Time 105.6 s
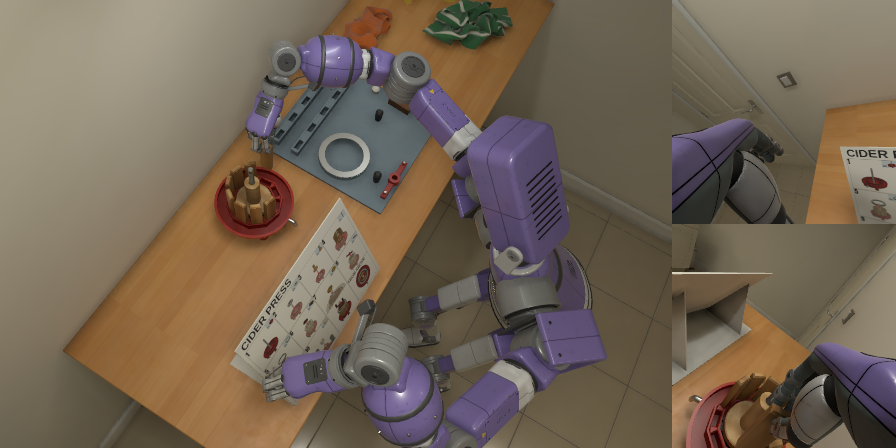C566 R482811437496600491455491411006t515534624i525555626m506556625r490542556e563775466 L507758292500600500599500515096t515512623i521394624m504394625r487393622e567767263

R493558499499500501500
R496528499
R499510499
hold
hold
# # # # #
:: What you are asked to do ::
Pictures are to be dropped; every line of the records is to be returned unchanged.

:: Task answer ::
Time 105.6 s
C566 R482811437496600491455491411006t515534624i525555626m506556625r490542556e563775466 L507758292500600500599500515096t515512623i521394624m504394625r487393622e567767263

R493558499499500501500
R496528499
R499510499
hold
hold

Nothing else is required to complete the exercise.